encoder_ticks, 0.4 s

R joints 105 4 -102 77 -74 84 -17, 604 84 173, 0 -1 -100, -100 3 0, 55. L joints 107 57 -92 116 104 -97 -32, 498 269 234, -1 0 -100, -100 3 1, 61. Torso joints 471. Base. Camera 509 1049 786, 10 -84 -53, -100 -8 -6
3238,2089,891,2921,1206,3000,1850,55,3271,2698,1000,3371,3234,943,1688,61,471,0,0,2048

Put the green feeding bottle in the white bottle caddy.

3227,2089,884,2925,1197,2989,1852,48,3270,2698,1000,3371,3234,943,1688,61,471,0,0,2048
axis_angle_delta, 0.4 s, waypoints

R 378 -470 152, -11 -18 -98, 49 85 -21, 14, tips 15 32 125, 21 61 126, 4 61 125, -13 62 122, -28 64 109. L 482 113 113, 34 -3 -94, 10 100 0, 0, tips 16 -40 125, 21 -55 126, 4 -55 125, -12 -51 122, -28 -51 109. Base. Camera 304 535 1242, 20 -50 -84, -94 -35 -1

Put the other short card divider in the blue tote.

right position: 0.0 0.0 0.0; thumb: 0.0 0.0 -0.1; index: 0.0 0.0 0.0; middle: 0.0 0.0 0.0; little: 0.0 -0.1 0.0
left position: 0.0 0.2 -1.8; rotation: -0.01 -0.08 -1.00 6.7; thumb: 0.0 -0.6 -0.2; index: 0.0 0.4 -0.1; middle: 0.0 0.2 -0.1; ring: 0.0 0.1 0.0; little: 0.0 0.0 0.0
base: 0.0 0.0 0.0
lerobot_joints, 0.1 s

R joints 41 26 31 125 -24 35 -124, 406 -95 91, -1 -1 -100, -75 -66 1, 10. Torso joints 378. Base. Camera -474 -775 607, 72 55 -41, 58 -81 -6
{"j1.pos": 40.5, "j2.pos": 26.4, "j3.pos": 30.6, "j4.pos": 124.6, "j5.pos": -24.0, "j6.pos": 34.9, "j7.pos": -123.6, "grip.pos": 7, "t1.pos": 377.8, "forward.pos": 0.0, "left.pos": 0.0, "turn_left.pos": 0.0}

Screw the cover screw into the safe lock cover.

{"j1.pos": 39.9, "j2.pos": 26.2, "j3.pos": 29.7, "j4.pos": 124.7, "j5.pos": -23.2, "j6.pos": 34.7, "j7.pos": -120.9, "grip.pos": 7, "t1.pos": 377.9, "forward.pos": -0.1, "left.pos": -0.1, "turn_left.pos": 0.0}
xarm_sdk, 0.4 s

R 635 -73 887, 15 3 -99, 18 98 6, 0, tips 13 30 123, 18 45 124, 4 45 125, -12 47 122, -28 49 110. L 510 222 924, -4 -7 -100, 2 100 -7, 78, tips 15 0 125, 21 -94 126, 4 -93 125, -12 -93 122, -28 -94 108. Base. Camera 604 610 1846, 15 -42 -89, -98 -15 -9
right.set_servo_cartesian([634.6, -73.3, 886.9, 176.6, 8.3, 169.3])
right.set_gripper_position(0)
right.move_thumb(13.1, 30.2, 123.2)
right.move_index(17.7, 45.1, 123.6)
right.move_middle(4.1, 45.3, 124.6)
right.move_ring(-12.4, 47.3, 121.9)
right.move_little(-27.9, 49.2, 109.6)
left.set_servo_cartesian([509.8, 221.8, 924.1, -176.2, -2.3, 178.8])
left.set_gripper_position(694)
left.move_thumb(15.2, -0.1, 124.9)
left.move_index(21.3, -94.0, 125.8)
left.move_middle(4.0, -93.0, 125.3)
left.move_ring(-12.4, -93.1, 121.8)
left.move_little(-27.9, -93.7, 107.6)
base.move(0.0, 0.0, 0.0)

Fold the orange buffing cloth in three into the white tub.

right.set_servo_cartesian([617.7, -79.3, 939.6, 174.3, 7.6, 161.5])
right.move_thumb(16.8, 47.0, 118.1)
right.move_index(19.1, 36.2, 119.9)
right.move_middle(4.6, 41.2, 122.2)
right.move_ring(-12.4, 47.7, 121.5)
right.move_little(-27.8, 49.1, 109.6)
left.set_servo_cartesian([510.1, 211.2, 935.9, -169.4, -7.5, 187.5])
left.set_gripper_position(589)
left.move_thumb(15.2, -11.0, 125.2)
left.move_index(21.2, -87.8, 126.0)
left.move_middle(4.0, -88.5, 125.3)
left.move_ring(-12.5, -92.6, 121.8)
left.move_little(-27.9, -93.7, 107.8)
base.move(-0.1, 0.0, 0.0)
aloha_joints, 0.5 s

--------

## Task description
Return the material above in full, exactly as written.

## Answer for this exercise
encoder_ticks, 0.4 s

R joints 105 4 -102 77 -74 84 -17, 604 84 173, 0 -1 -100, -100 3 0, 55. L joints 107 57 -92 116 104 -97 -32, 498 269 234, -1 0 -100, -100 3 1, 61. Torso joints 471. Base. Camera 509 1049 786, 10 -84 -53, -100 -8 -6
3238,2089,891,2921,1206,3000,1850,55,3271,2698,1000,3371,3234,943,1688,61,471,0,0,2048

Put the green feeding bottle in the white bottle caddy.

3227,2089,884,2925,1197,2989,1852,48,3270,2698,1000,3371,3234,943,1688,61,471,0,0,2048
axis_angle_delta, 0.4 s, waypoints

R 378 -470 152, -11 -18 -98, 49 85 -21, 14, tips 15 32 125, 21 61 126, 4 61 125, -13 62 122, -28 64 109. L 482 113 113, 34 -3 -94, 10 100 0, 0, tips 16 -40 125, 21 -55 126, 4 -55 125, -12 -51 122, -28 -51 109. Base. Camera 304 535 1242, 20 -50 -84, -94 -35 -1

Put the other short card divider in the blue tote.

right position: 0.0 0.0 0.0; thumb: 0.0 0.0 -0.1; index: 0.0 0.0 0.0; middle: 0.0 0.0 0.0; little: 0.0 -0.1 0.0
left position: 0.0 0.2 -1.8; rotation: -0.01 -0.08 -1.00 6.7; thumb: 0.0 -0.6 -0.2; index: 0.0 0.4 -0.1; middle: 0.0 0.2 -0.1; ring: 0.0 0.1 0.0; little: 0.0 0.0 0.0
base: 0.0 0.0 0.0
lerobot_joints, 0.1 s

R joints 41 26 31 125 -24 35 -124, 406 -95 91, -1 -1 -100, -75 -66 1, 10. Torso joints 378. Base. Camera -474 -775 607, 72 55 -41, 58 -81 -6
{"j1.pos": 40.5, "j2.pos": 26.4, "j3.pos": 30.6, "j4.pos": 124.6, "j5.pos": -24.0, "j6.pos": 34.9, "j7.pos": -123.6, "grip.pos": 7, "t1.pos": 377.8, "forward.pos": 0.0, "left.pos": 0.0, "turn_left.pos": 0.0}

Screw the cover screw into the safe lock cover.

{"j1.pos": 39.9, "j2.pos": 26.2, "j3.pos": 29.7, "j4.pos": 124.7, "j5.pos": -23.2, "j6.pos": 34.7, "j7.pos": -120.9, "grip.pos": 7, "t1.pos": 377.9, "forward.pos": -0.1, "left.pos": -0.1, "turn_left.pos": 0.0}
xarm_sdk, 0.4 s

R 635 -73 887, 15 3 -99, 18 98 6, 0, tips 13 30 123, 18 45 124, 4 45 125, -12 47 122, -28 49 110. L 510 222 924, -4 -7 -100, 2 100 -7, 78, tips 15 0 125, 21 -94 126, 4 -93 125, -12 -93 122, -28 -94 108. Base. Camera 604 610 1846, 15 -42 -89, -98 -15 -9
right.set_servo_cartesian([634.6, -73.3, 886.9, 176.6, 8.3, 169.3])
right.set_gripper_position(0)
right.move_thumb(13.1, 30.2, 123.2)
right.move_index(17.7, 45.1, 123.6)
right.move_middle(4.1, 45.3, 124.6)
right.move_ring(-12.4, 47.3, 121.9)
right.move_little(-27.9, 49.2, 109.6)
left.set_servo_cartesian([509.8, 221.8, 924.1, -176.2, -2.3, 178.8])
left.set_gripper_position(694)
left.move_thumb(15.2, -0.1, 124.9)
left.move_index(21.3, -94.0, 125.8)
left.move_middle(4.0, -93.0, 125.3)
left.move_ring(-12.4, -93.1, 121.8)
left.move_little(-27.9, -93.7, 107.6)
base.move(0.0, 0.0, 0.0)

Fold the orange buffing cloth in three into the white tub.

right.set_servo_cartesian([617.7, -79.3, 939.6, 174.3, 7.6, 161.5])
right.move_thumb(16.8, 47.0, 118.1)
right.move_index(19.1, 36.2, 119.9)
right.move_middle(4.6, 41.2, 122.2)
right.move_ring(-12.4, 47.7, 121.5)
right.move_little(-27.8, 49.1, 109.6)
left.set_servo_cartesian([510.1, 211.2, 935.9, -169.4, -7.5, 187.5])
left.set_gripper_position(589)
left.move_thumb(15.2, -11.0, 125.2)
left.move_index(21.2, -87.8, 126.0)
left.move_middle(4.0, -88.5, 125.3)
left.move_ring(-12.5, -92.6, 121.8)
left.move_little(-27.9, -93.7, 107.8)
base.move(-0.1, 0.0, 0.0)
aloha_joints, 0.5 s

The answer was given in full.